What is the rationale behind the CPU instruction set, in general and for x86's SETCC?


While examining the instruction set for Intel x86 processors I noticed there are 'intuitive' instructions like 'mov', 'add', 'mul' ... while others seem a bit unnatural like 'sete'. The question is more out of curiosity rather than practical concerns: why would designers chose to implement particular execution scenarios in single instructions? Do you know any reading material that would explain such design decisions?


Solution

  • There are at least two possible sequences to achieve the code. Here's my analysis of them

    ; "classic" code
     xor eax,eax     ; zero AL in case we don't write it.
     cmp edx,15
     jne past
      mov al,1        ; AL = (edx==15)
    past:
    

    And

    ; "evolved" code
    ; xor eax,eax optional to get a bool zero-extended to full register
    cmp edx,15
    sete al        ; AL = 0 or 1 according to edx==15
    

    It is a bit of a mindset that a conditional, simple assignment "should" involve a conditional jump on the opposite condition, even if it only jumps around a single instruction. But it is - in your own words - a particular execution scenario that occurs frequently so if a better alternative were available, why not?

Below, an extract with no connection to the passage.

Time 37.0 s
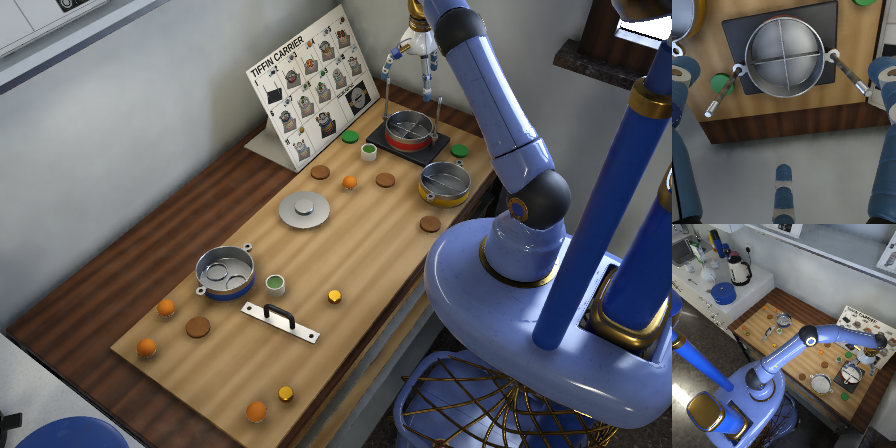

    When code executes there are many factors affecting execution speed. Two of them are the time it takes for the result of a comparison/arithmetic/boolean operation to reach the flags register and the other the execution penalty when a jump is taken (I'm over-simplifying this a bit).

    So the classic code will either execute a move or take a jump. The former will probably be executed in parallel with other code and the latter may cause the prefetcher to load data from the new position resulting in wait states. The processor's branch prediction may be involved and may - depending on a lot of factors - predict incorrectly which incurs additional penalties.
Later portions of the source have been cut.